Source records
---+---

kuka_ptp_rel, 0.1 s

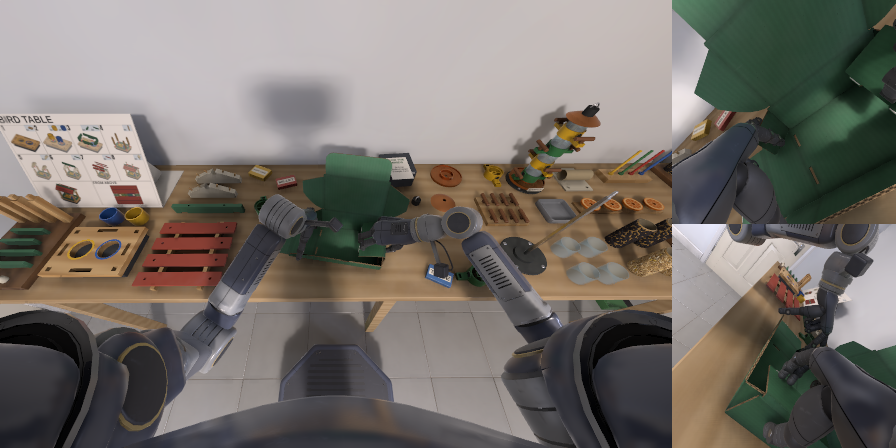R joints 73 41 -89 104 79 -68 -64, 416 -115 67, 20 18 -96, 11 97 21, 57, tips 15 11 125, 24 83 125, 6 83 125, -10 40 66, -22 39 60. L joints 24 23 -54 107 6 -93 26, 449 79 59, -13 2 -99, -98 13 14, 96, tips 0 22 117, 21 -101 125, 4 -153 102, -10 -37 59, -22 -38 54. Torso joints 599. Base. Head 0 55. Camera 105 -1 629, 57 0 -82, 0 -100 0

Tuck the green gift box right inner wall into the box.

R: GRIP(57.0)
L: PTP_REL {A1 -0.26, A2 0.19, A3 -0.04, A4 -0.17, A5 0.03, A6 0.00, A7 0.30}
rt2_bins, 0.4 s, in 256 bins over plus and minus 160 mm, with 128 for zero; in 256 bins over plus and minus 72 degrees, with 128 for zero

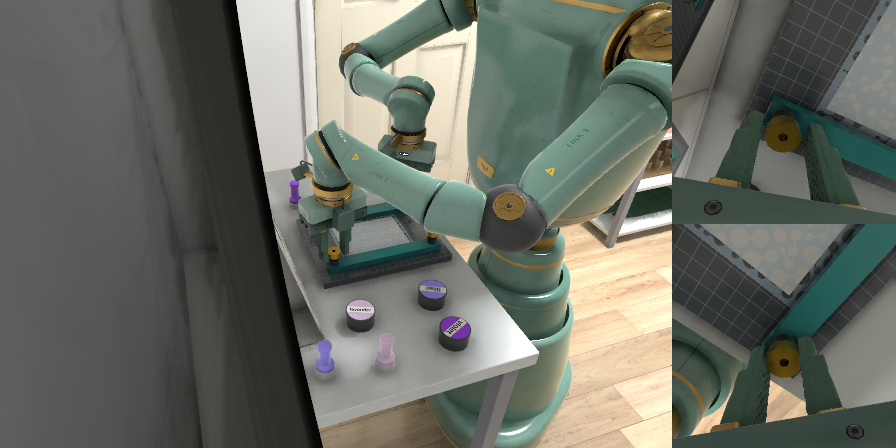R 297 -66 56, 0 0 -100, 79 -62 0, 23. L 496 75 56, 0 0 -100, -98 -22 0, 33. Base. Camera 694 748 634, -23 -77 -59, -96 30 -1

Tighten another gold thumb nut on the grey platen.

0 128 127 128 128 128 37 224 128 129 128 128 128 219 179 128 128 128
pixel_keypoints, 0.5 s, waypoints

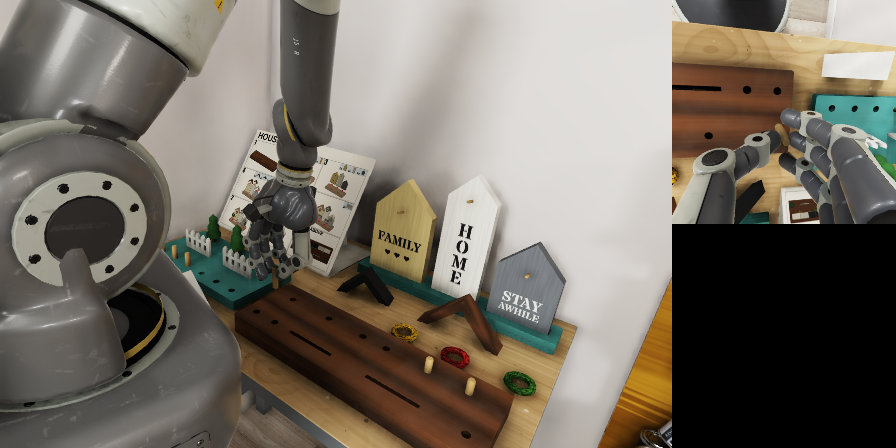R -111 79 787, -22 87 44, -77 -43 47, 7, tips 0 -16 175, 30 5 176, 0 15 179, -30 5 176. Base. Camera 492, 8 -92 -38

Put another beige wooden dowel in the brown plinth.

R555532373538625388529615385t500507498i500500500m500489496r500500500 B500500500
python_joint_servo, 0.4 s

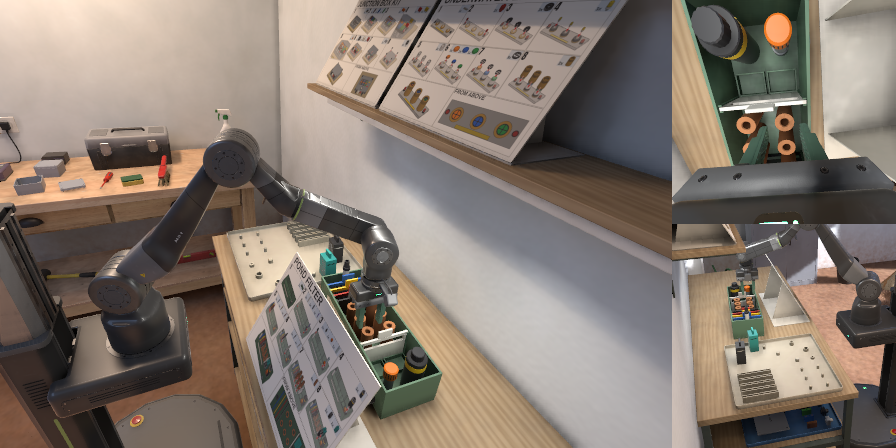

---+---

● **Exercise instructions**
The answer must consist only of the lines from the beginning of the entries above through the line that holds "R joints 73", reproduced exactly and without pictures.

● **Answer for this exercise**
kuka_ptp_rel, 0.1 s

R joints 73 41 -89 104 79 -68 -64, 416 -115 67, 20 18 -96, 11 97 21, 57, tips 15 11 125, 24 83 125, 6 83 125, -10 40 66, -22 39 60. L joints 24 23 -54 107 6 -93 26, 449 79 59, -13 2 -99, -98 13 14, 96, tips 0 22 117, 21 -101 125, 4 -153 102, -10 -37 59, -22 -38 54. Torso joints 599. Base. Head 0 55. Camera 105 -1 629, 57 0 -82, 0 -100 0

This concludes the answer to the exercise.